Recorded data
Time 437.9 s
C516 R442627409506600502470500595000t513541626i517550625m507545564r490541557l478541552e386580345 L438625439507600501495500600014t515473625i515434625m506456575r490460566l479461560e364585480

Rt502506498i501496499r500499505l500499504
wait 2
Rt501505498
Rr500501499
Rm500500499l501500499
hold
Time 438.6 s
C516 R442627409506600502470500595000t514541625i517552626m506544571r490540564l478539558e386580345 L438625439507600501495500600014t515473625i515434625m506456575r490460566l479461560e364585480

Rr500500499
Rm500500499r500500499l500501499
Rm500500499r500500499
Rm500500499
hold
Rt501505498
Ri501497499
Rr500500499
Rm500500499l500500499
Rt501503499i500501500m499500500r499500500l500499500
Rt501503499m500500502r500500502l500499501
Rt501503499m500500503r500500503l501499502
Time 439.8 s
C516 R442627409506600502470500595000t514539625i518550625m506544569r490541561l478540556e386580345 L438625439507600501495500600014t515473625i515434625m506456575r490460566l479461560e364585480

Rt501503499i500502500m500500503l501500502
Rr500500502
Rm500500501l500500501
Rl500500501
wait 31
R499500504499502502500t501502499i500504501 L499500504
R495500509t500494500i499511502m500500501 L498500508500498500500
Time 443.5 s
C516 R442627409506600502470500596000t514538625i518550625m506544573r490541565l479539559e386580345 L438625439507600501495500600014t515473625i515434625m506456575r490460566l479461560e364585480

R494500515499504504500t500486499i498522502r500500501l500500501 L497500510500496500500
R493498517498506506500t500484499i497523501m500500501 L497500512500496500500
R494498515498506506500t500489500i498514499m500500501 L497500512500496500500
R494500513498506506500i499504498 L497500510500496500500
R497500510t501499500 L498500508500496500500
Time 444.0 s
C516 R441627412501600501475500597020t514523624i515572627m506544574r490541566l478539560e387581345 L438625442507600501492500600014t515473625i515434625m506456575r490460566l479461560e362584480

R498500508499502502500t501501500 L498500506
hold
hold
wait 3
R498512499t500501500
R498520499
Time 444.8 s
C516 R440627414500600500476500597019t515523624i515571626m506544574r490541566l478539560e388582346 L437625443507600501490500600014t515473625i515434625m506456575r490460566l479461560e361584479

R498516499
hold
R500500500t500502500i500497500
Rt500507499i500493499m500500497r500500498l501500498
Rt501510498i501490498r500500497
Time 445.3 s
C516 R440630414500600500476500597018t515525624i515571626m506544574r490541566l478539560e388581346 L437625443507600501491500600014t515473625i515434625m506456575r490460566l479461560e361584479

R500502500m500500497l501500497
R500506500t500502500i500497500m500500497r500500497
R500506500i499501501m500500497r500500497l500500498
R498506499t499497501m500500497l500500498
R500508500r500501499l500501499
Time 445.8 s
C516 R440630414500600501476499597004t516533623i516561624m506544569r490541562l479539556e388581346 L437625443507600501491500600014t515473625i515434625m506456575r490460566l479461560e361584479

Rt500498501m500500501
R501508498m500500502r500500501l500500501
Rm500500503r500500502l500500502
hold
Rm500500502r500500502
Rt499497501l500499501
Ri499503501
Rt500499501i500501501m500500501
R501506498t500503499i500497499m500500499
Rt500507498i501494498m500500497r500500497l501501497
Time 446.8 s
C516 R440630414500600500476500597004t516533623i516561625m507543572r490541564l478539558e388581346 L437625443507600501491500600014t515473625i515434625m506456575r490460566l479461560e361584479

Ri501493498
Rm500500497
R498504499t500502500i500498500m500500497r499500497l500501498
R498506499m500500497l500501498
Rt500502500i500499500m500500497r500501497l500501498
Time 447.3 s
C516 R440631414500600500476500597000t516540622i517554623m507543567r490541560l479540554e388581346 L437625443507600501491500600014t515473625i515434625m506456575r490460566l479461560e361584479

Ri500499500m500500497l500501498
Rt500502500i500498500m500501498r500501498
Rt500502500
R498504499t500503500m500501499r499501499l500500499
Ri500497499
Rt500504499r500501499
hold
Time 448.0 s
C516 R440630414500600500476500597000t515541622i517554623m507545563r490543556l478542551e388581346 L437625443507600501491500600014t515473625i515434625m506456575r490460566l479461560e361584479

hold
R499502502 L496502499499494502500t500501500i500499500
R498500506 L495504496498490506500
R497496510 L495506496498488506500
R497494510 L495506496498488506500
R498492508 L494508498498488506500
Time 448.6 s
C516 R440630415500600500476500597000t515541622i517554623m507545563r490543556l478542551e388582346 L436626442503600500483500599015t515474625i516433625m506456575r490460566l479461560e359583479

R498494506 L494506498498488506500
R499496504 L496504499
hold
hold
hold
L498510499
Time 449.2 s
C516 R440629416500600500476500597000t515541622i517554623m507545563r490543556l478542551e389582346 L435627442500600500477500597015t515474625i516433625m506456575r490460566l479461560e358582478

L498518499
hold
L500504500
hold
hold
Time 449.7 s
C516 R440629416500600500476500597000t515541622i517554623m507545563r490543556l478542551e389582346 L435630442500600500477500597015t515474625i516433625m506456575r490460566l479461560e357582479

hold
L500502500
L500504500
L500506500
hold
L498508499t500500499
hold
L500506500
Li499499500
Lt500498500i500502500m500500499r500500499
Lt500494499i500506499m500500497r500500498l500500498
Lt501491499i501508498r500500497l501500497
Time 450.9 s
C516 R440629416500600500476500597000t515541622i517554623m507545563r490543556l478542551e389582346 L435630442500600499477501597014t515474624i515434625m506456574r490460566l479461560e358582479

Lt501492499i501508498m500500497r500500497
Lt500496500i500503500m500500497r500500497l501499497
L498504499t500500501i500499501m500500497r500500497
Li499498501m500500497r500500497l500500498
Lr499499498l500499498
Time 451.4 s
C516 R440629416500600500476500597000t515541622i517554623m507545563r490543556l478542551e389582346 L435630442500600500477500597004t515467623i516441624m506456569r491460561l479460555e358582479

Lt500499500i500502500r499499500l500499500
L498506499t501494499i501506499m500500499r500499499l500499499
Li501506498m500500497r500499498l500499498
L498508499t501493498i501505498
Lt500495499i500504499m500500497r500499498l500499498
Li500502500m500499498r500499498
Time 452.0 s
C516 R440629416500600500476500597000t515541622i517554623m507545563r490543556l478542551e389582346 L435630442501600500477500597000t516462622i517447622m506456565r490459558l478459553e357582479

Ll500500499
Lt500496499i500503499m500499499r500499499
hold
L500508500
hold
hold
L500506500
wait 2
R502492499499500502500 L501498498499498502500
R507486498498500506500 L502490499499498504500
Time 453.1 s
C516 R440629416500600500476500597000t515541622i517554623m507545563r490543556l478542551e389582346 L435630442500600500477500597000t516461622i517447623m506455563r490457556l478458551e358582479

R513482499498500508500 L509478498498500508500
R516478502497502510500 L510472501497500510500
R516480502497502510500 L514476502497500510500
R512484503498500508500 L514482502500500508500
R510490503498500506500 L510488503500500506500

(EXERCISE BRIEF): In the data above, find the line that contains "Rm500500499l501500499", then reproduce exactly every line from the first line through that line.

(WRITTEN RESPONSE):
Time 437.9 s
C516 R442627409506600502470500595000t513541626i517550625m507545564r490541557l478541552e386580345 L438625439507600501495500600014t515473625i515434625m506456575r490460566l479461560e364585480

Rt502506498i501496499r500499505l500499504
wait 2
Rt501505498
Rr500501499
Rm500500499l501500499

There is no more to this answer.